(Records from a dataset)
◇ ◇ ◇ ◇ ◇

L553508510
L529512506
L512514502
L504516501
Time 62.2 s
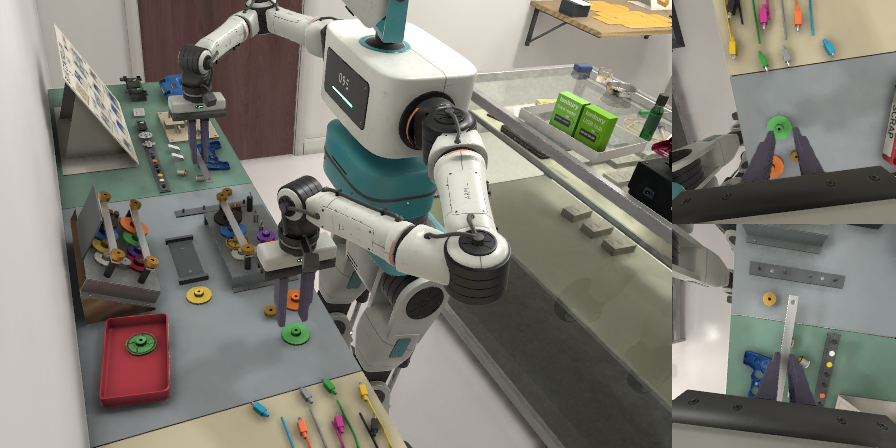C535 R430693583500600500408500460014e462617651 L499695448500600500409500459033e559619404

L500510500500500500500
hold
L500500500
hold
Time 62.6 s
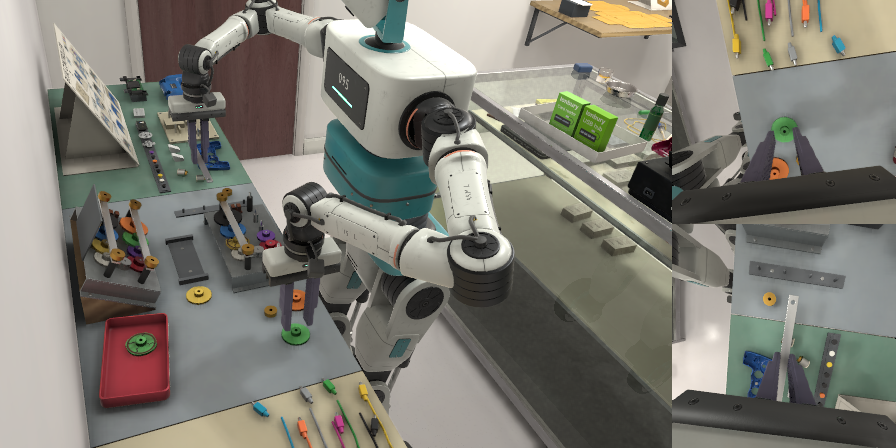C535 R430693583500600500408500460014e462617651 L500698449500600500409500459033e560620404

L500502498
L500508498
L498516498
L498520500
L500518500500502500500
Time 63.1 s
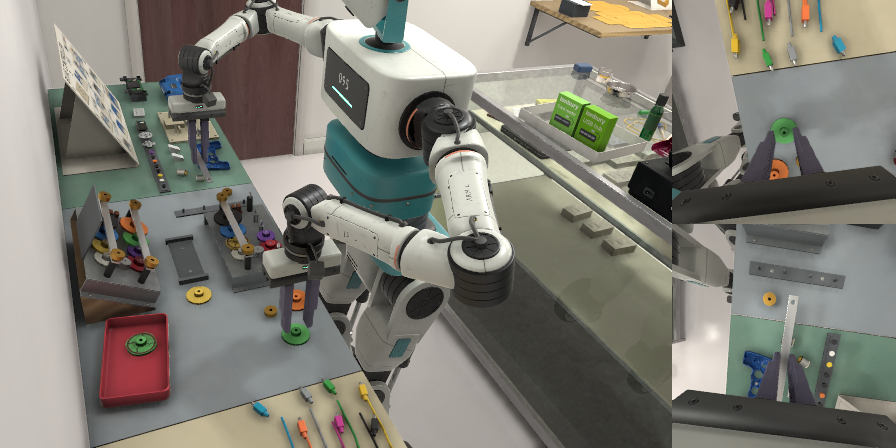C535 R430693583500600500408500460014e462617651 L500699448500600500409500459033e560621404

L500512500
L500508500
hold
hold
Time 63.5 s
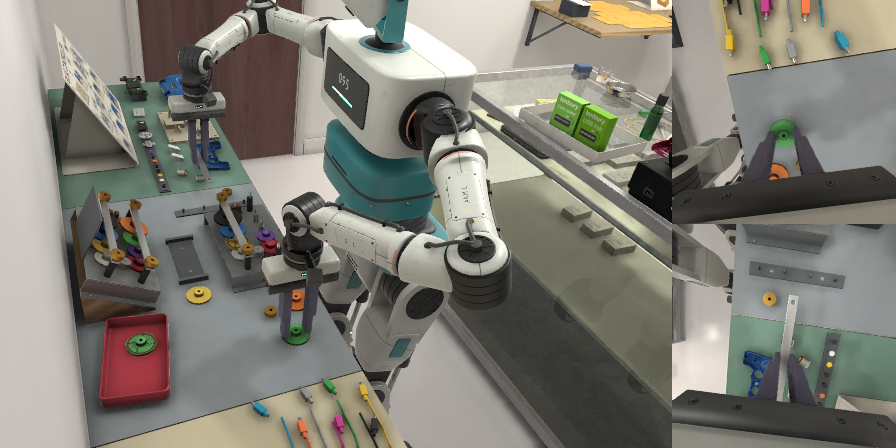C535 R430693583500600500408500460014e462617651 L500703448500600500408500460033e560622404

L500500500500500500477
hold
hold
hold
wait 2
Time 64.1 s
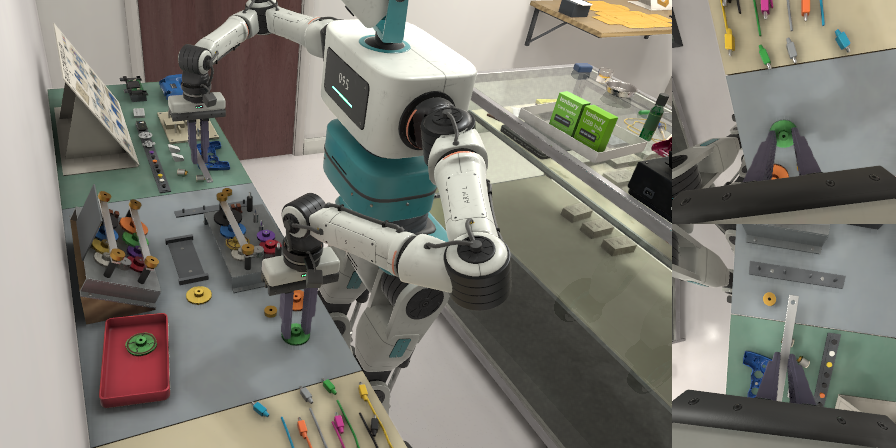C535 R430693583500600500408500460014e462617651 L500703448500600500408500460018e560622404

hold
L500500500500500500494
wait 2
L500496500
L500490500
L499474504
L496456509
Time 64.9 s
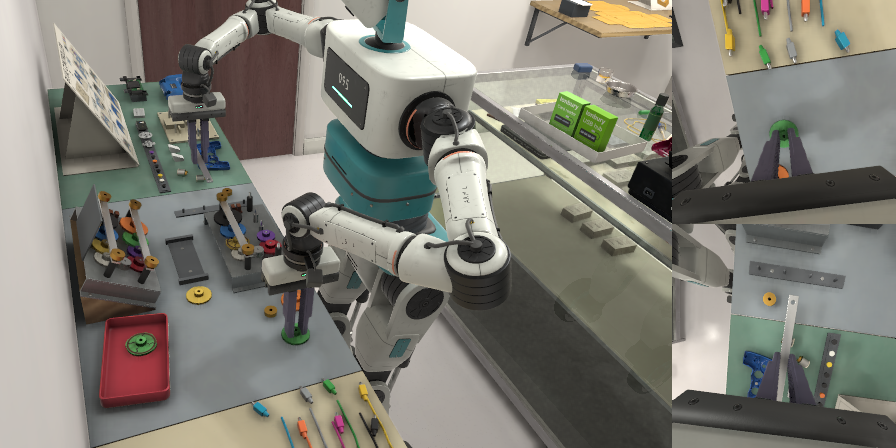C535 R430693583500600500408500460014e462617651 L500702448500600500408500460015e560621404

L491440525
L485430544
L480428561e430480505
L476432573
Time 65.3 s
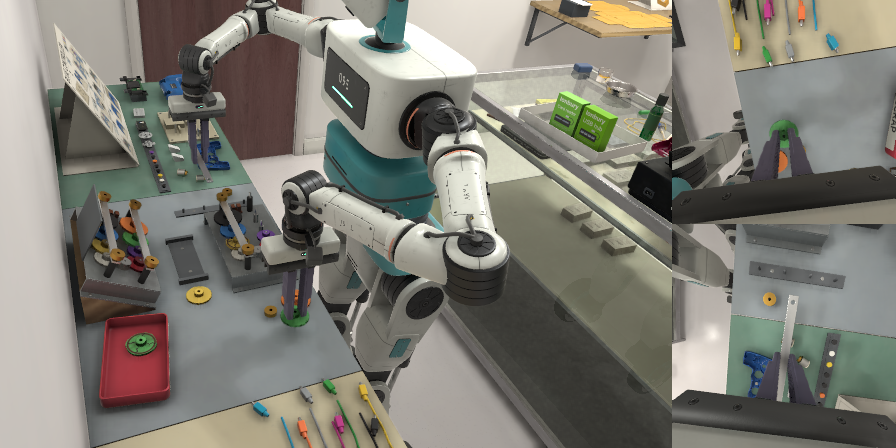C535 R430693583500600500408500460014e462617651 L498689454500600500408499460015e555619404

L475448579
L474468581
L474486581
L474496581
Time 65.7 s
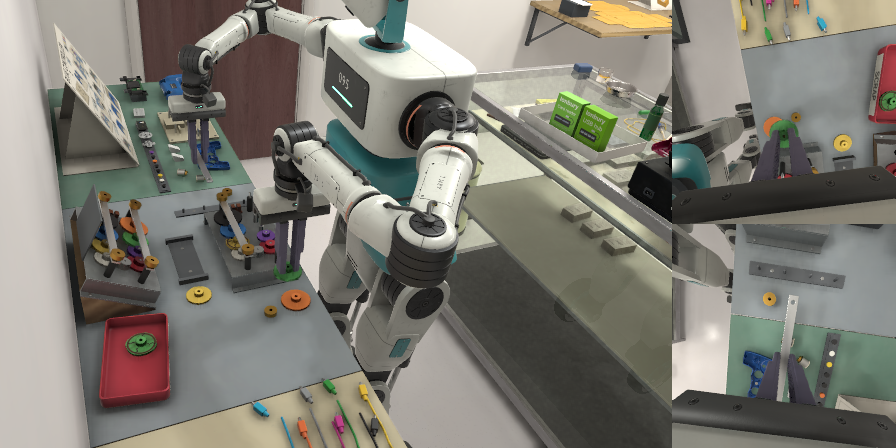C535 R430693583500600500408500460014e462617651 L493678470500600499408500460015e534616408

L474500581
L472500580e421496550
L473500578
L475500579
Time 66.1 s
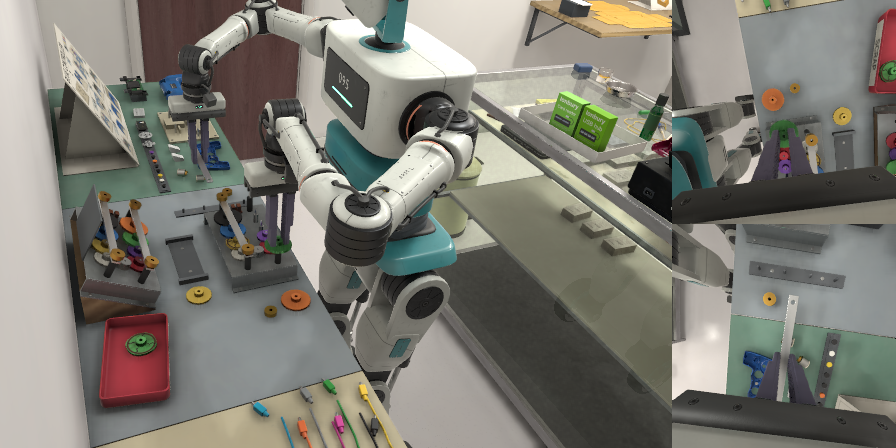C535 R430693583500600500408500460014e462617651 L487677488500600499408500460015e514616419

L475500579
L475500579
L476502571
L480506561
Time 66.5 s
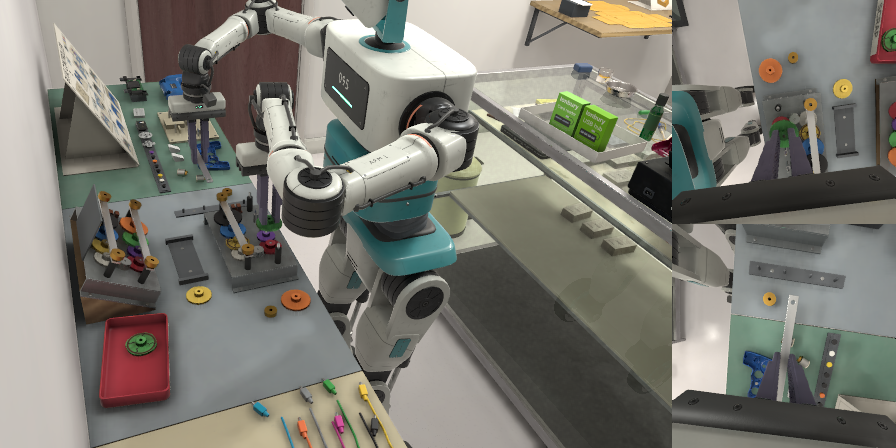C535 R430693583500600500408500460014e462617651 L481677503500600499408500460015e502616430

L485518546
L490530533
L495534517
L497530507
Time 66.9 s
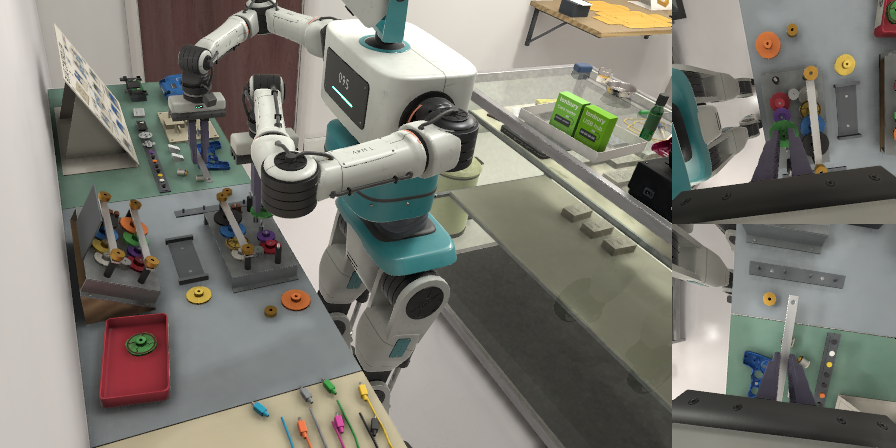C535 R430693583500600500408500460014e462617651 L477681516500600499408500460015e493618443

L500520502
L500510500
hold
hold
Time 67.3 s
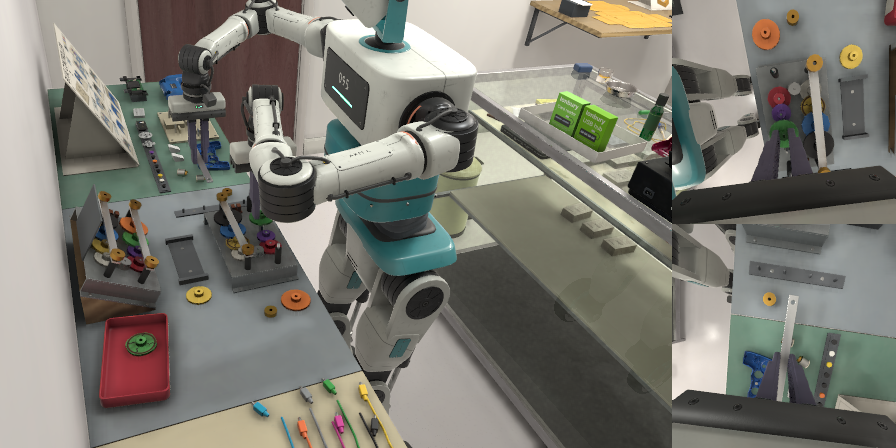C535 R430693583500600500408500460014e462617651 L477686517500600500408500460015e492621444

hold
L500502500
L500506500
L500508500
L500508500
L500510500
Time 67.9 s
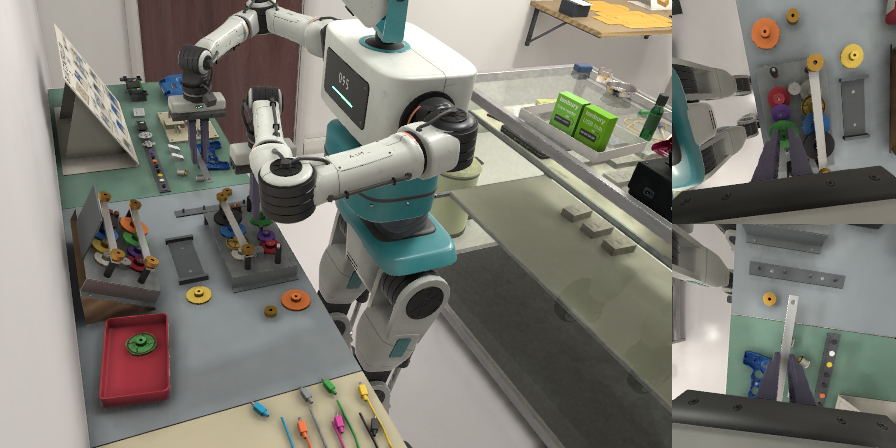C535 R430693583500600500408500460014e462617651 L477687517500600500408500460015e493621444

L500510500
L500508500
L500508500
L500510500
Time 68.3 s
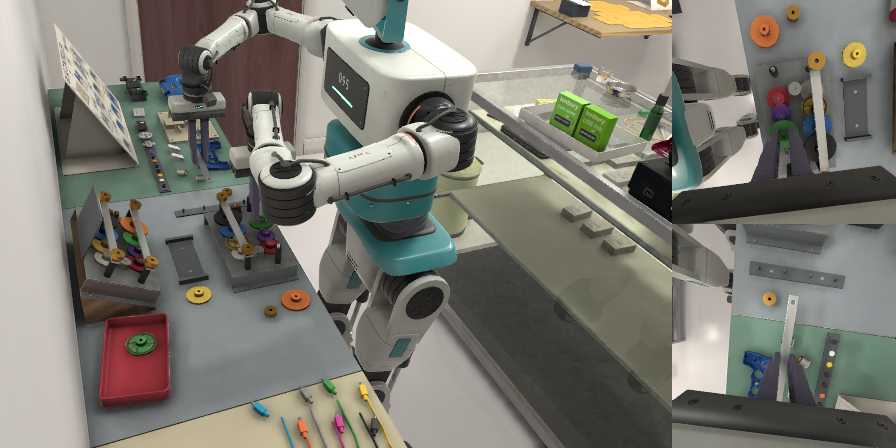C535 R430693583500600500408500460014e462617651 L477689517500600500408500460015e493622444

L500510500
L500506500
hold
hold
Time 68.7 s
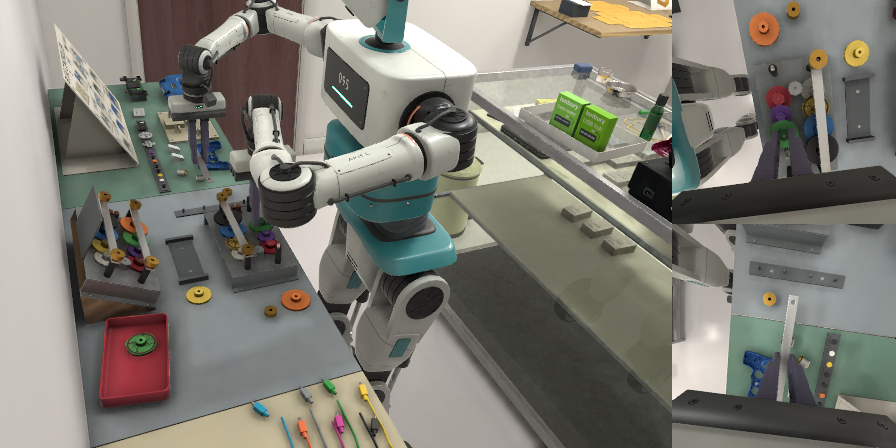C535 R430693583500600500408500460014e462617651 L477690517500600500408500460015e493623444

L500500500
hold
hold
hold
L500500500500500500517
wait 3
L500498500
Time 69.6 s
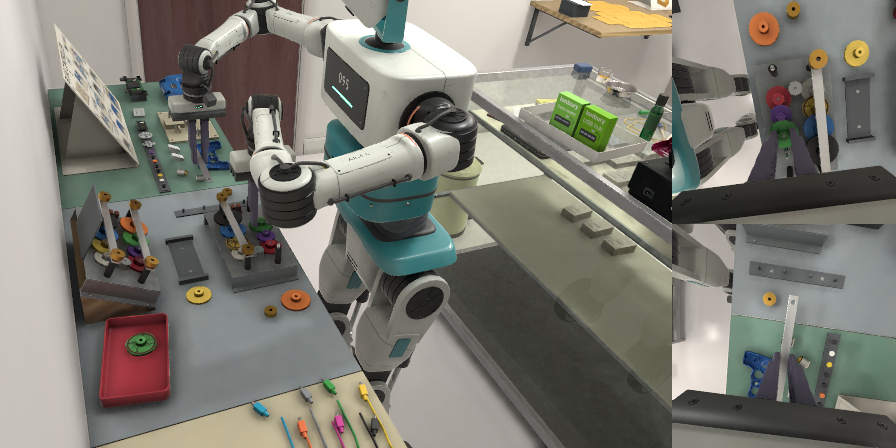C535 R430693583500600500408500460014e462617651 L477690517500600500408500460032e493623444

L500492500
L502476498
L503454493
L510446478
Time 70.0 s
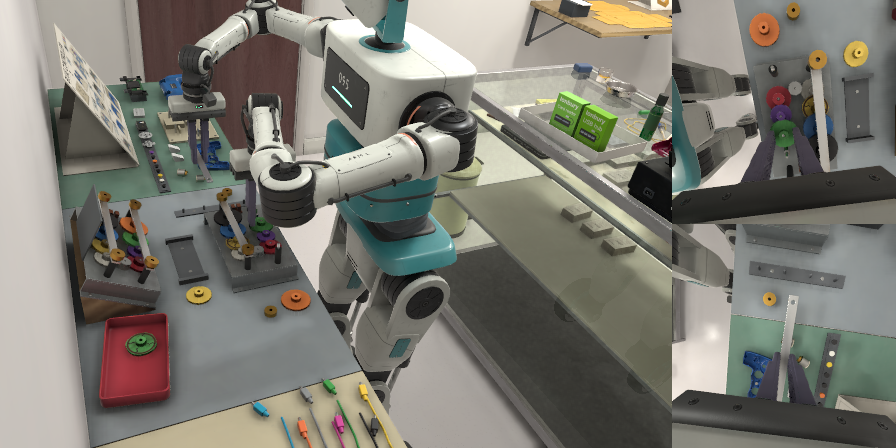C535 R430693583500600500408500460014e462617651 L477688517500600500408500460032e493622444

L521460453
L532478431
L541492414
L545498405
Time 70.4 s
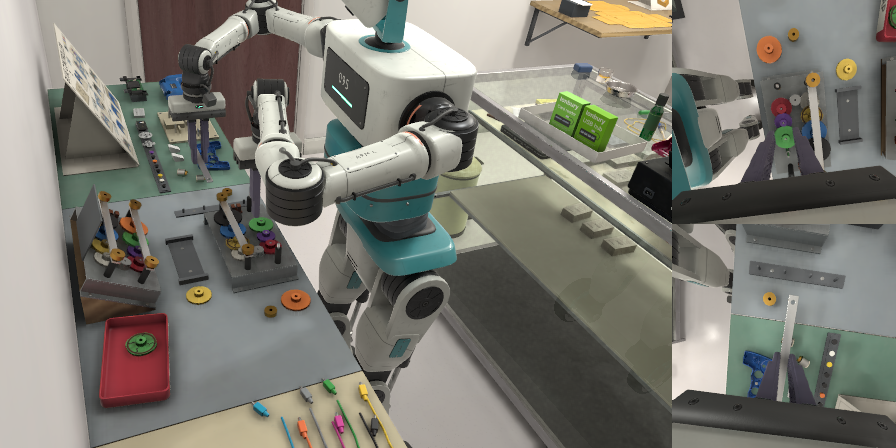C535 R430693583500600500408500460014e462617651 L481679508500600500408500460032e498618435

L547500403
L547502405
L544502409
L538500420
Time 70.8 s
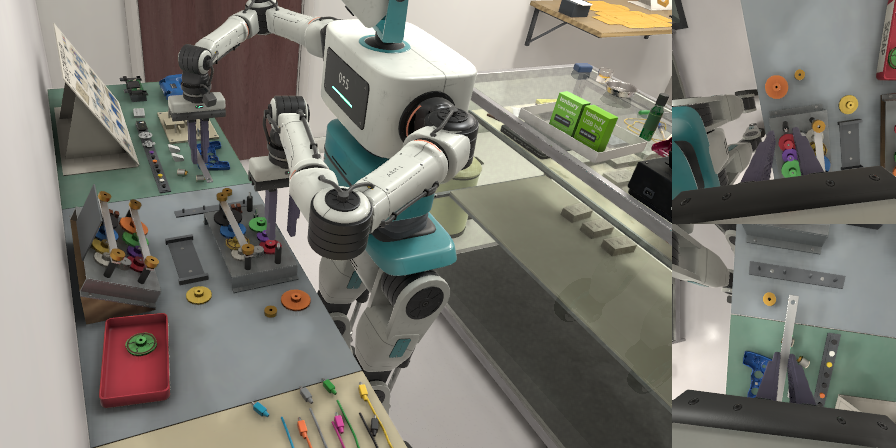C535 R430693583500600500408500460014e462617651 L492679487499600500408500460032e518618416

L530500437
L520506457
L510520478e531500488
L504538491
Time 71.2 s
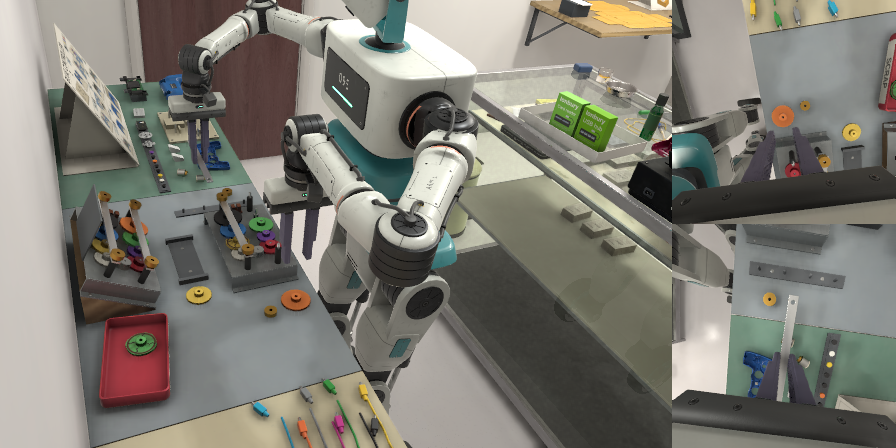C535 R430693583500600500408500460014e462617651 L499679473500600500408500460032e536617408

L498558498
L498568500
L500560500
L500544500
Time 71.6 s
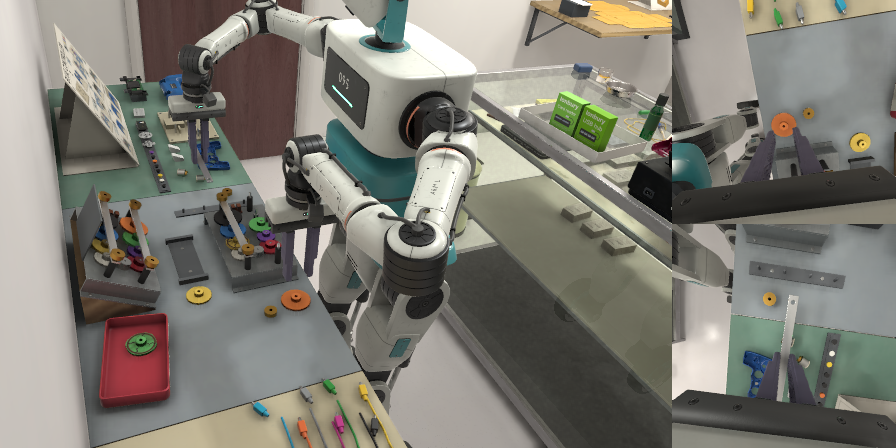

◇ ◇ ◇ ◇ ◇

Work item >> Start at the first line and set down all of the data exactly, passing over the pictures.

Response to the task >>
L553508510
L529512506
L512514502
L504516501
Time 62.2 s
C535 R430693583500600500408500460014e462617651 L499695448500600500409500459033e559619404

L500510500500500500500
hold
L500500500
hold
Time 62.6 s
C535 R430693583500600500408500460014e462617651 L500698449500600500409500459033e560620404

L500502498
L500508498
L498516498
L498520500
L500518500500502500500
Time 63.1 s
C535 R430693583500600500408500460014e462617651 L500699448500600500409500459033e560621404

L500512500
L500508500
hold
hold
Time 63.5 s
C535 R430693583500600500408500460014e462617651 L500703448500600500408500460033e560622404

L500500500500500500477
hold
hold
hold
wait 2
Time 64.1 s
C535 R430693583500600500408500460014e462617651 L500703448500600500408500460018e560622404

hold
L500500500500500500494
wait 2
L500496500
L500490500
L499474504
L496456509
Time 64.9 s
C535 R430693583500600500408500460014e462617651 L500702448500600500408500460015e560621404

L491440525
L485430544
L480428561e430480505
L476432573
Time 65.3 s
C535 R430693583500600500408500460014e462617651 L498689454500600500408499460015e555619404

L475448579
L474468581
L474486581
L474496581
Time 65.7 s
C535 R430693583500600500408500460014e462617651 L493678470500600499408500460015e534616408

L474500581
L472500580e421496550
L473500578
L475500579
Time 66.1 s
C535 R430693583500600500408500460014e462617651 L487677488500600499408500460015e514616419

L475500579
L475500579
L476502571
L480506561
Time 66.5 s
C535 R430693583500600500408500460014e462617651 L481677503500600499408500460015e502616430

L485518546
L490530533
L495534517
L497530507
Time 66.9 s
C535 R430693583500600500408500460014e462617651 L477681516500600499408500460015e493618443

L500520502
L500510500
hold
hold
Time 67.3 s
C535 R430693583500600500408500460014e462617651 L477686517500600500408500460015e492621444

hold
L500502500
L500506500
L500508500
L500508500
L500510500
Time 67.9 s
C535 R430693583500600500408500460014e462617651 L477687517500600500408500460015e493621444

L500510500
L500508500
L500508500
L500510500
Time 68.3 s
C535 R430693583500600500408500460014e462617651 L477689517500600500408500460015e493622444

L500510500
L500506500
hold
hold
Time 68.7 s
C535 R430693583500600500408500460014e462617651 L477690517500600500408500460015e493623444

L500500500
hold
hold
hold
L500500500500500500517
wait 3
L500498500
Time 69.6 s
C535 R430693583500600500408500460014e462617651 L477690517500600500408500460032e493623444

L500492500
L502476498
L503454493
L510446478
Time 70.0 s
C535 R430693583500600500408500460014e462617651 L477688517500600500408500460032e493622444

L521460453
L532478431
L541492414
L545498405
Time 70.4 s
C535 R430693583500600500408500460014e462617651 L481679508500600500408500460032e498618435

L547500403
L547502405
L544502409
L538500420
Time 70.8 s
C535 R430693583500600500408500460014e462617651 L492679487499600500408500460032e518618416

L530500437
L520506457
L510520478e531500488
L504538491
Time 71.2 s
C535 R430693583500600500408500460014e462617651 L499679473500600500408500460032e536617408

L498558498
L498568500
L500560500
L500544500
Time 71.6 s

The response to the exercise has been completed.